December 25, 2013

When Will the Western Snow Drought End?

There is no skiing at Snoqualmie Summit.

The Hoodoo, Willamette Pass, and Mt. Ashland ski areas in Oregon are not yet open.

 The WSDOT cams at Denny Creek and Hyak, on the west and east sides of Snoqualme Pass, tell the sparse-snow story well.

Looking at a map of snow-water-equivalent (or SWE), the amount of water in the current snow pack, tells the story.  The Washington Cascades have about 50% of normal, while in Oregon the snow pack is about 25% of normal.   The snow in the Sierra Nevada is no better, running about one-third of normal.
 For those enjoying alpine and nordic skiing, sledding, or snow fun in the mountains this is not a good year.  And let me be frank up front:  meteorologists did not expect this situation.  This is neutral year (neither El Nino or La Nina) and we had no reason to expect snow-drought conditions.

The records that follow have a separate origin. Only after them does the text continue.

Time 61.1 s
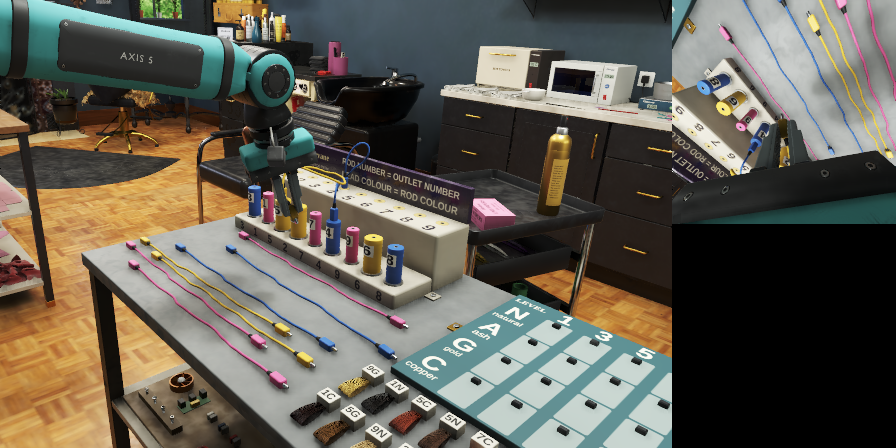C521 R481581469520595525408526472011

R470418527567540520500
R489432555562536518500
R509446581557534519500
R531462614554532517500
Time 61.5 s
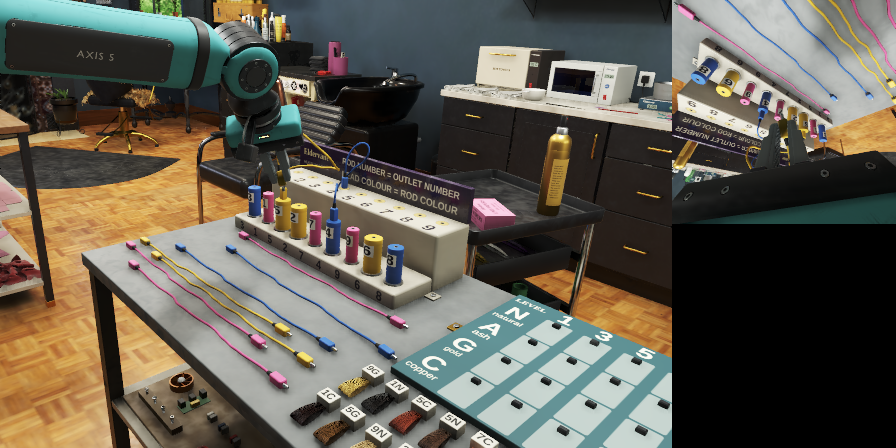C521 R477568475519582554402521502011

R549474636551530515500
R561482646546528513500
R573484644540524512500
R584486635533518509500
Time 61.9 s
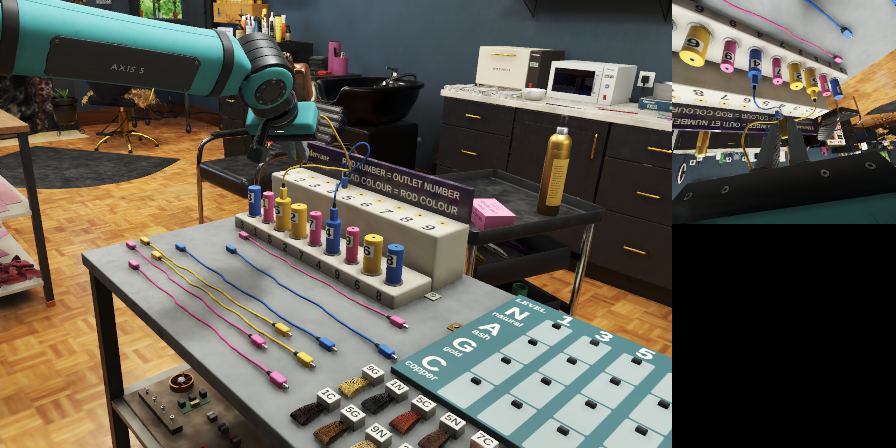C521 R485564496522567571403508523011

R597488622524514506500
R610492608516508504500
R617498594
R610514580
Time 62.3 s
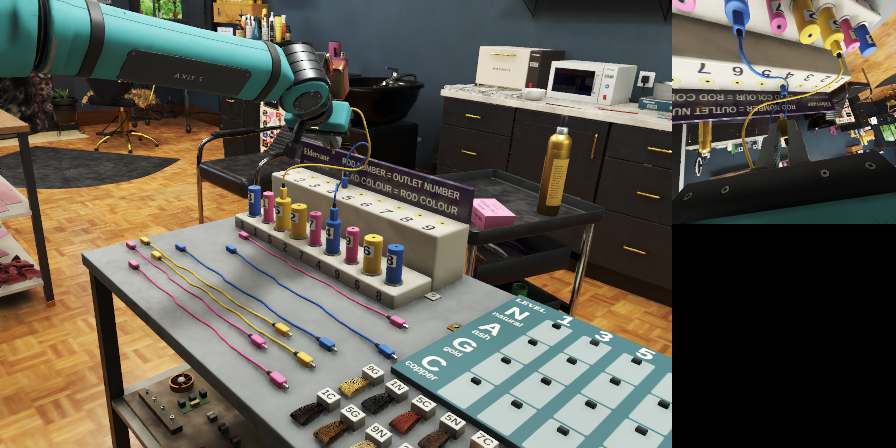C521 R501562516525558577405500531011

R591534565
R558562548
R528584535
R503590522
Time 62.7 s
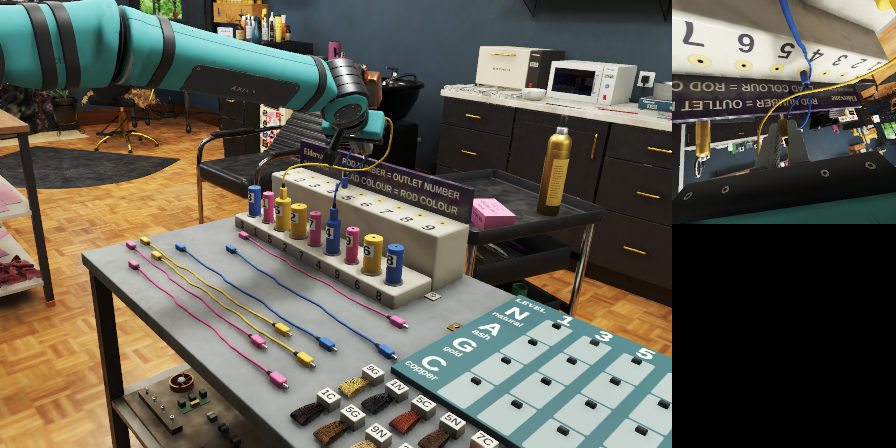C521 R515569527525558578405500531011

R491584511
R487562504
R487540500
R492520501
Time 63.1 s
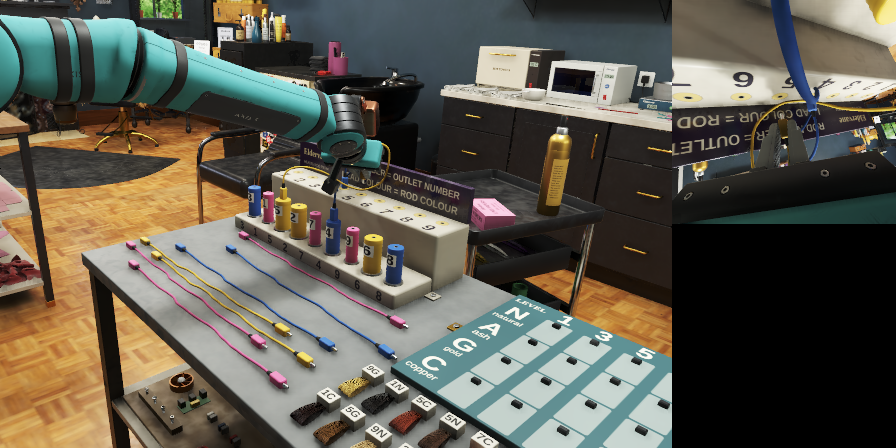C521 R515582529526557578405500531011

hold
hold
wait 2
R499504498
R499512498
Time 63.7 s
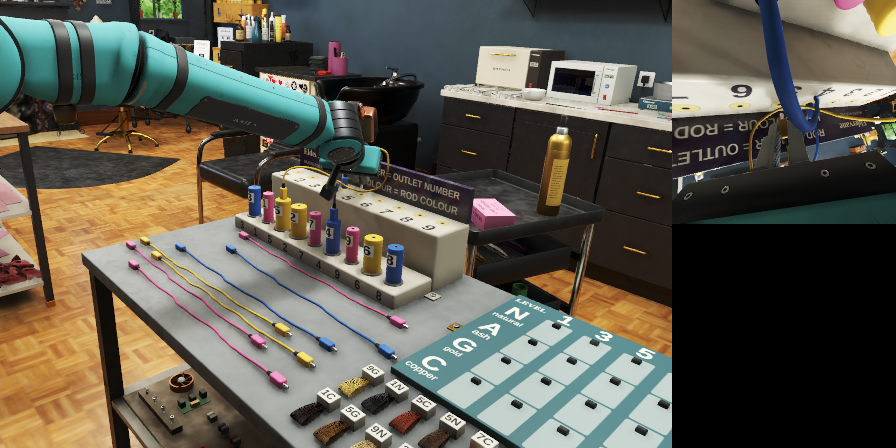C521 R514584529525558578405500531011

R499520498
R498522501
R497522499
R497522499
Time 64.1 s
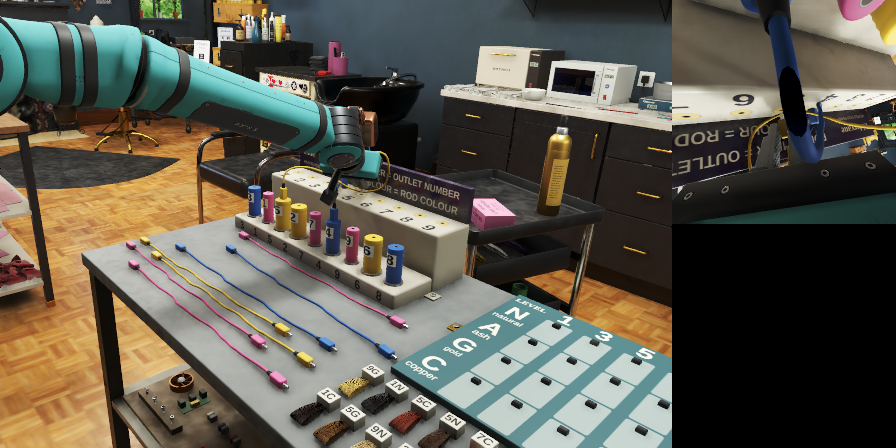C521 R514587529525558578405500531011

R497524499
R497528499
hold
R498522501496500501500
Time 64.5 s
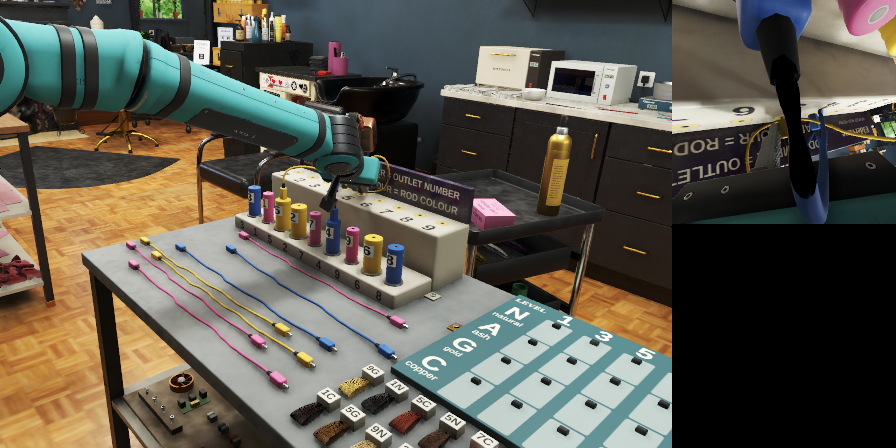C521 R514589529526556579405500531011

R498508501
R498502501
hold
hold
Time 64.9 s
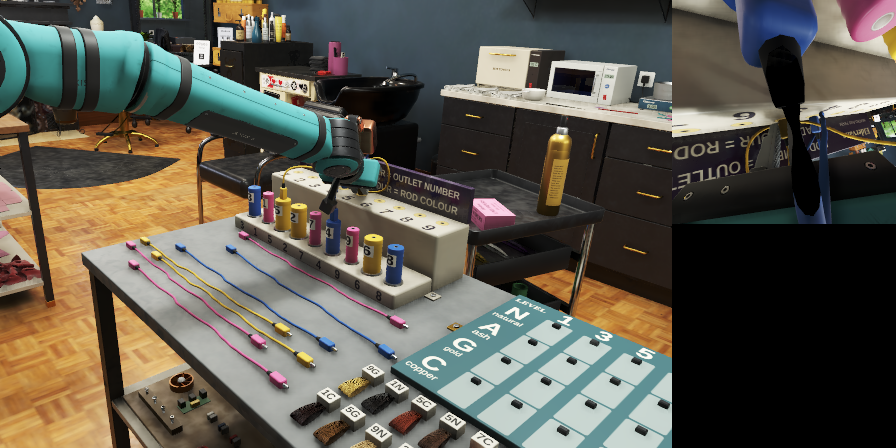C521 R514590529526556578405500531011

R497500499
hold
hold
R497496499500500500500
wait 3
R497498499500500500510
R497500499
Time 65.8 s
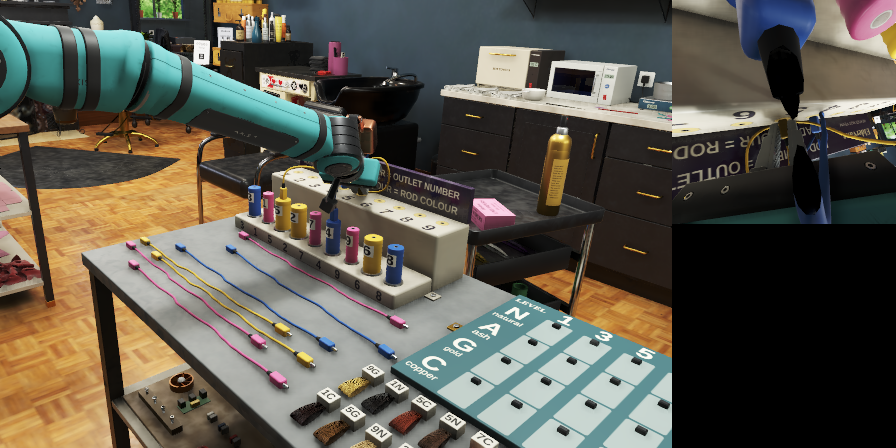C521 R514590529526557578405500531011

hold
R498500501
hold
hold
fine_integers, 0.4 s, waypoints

The reason for the lack of snow is clear:  a lack of precipitation associated with a highly persistent ridge over the eastern Pacific (see my previous blog on this). Here is the percentage of normal precipitation for the past 60 days. Lots of California and parts of the NW have received LESS THAN 25% of normal.  A number of climatological stations in California will have their driest year on record in 2013.   Those are major records to break.
Another way to look at this drought is to find exactly how much precipitation we have missed.  How many inches of precipitation below normal? (see graphic)  Most of northern CA through western Oregon/Washington are down 8 inches or more, with some twice that.
 So the question you all have is naturally is this:  will this snow/precipitation drought end soon?

And my answer is a depressing one:  very little is going to change for the next week or so. Here is the precipitation predicted by the UW WRF model for the next 72 h. Dry in Oregon and California and just some light precipitation over northwest Washington State.

The next 72 hours, which gets us to the end of the year?  Same thing.  Other models (e.g., the European Center, UKMET office) are consistent with this picture. Persistent ridging over the eastern Pacific is pushing weather systems into British Columbia and southeast Alaska.  Perhaps Baker will get a bit of freshening and Whistler even more.

The National Weather Service also runs their models out several months as part of the Climate Forecasting System.  Here is the predicted difference of precipitation from normal (called an anomaly) for January through February.  Pretty much the same story as described above--very dry in California, dry in Oregon and a mixed bag in Washington, while BC is wetter than normal.
Of course, the skill of the monthly forecasts is far less than the one-week predictions, but at this point the long-range view is not favorable for NW snow accumulation in the mountains.  The implications in California are very serious if these forecasts are correct.   The only bright spot for CA is that the snow pack is decent now in Colorado, eastern Nevada, and in Utah, so hopefully the Colorado River flows, which are an important water supply for parts of CA, will be near normal.

Praying for Snow

Fracking and Ozone

UW Professor Becky Alexander has established a page on the Microoryza crowdfunding web site that outlines her project  to understand why natural gas fracking often leads to high ozone values over snow (go here to see it). If you want to learn more about this important project and how you can help it happen, check out the web site.


  1. Sadly Western Washington has been more fortunate with grazing storms. It slowly gets worse as you head south. What Seattle will end little below average for the year? Portland is well below average, Medford etc.

    I was bored grazing through NWS yearly charts the other day. Get this, San Francisco averages 20 inches. This year they have received 3.38. Insane.

  2. Weren't we stuck under a ridge last winter as well?

  3. Another boring winter. Don't worry, I'm sure a stubborn trough will show up just in time for spring...

  4. @Hindu: IIRC on the last season we had a ridge during January/February but November/December systems had already built enough snow base on the Mountains, so even Snoqualmie was open.

    Cliff, we like to look at records :-) perhaps are we establishing a new record for late opening day for the Summit at Snoqualmie? I can't find that date on the internet...

  5. Cliff

    Looks like the models were a bit off for the NW corner of the state. We are getting some significant rain in the SJIs today...and loving it!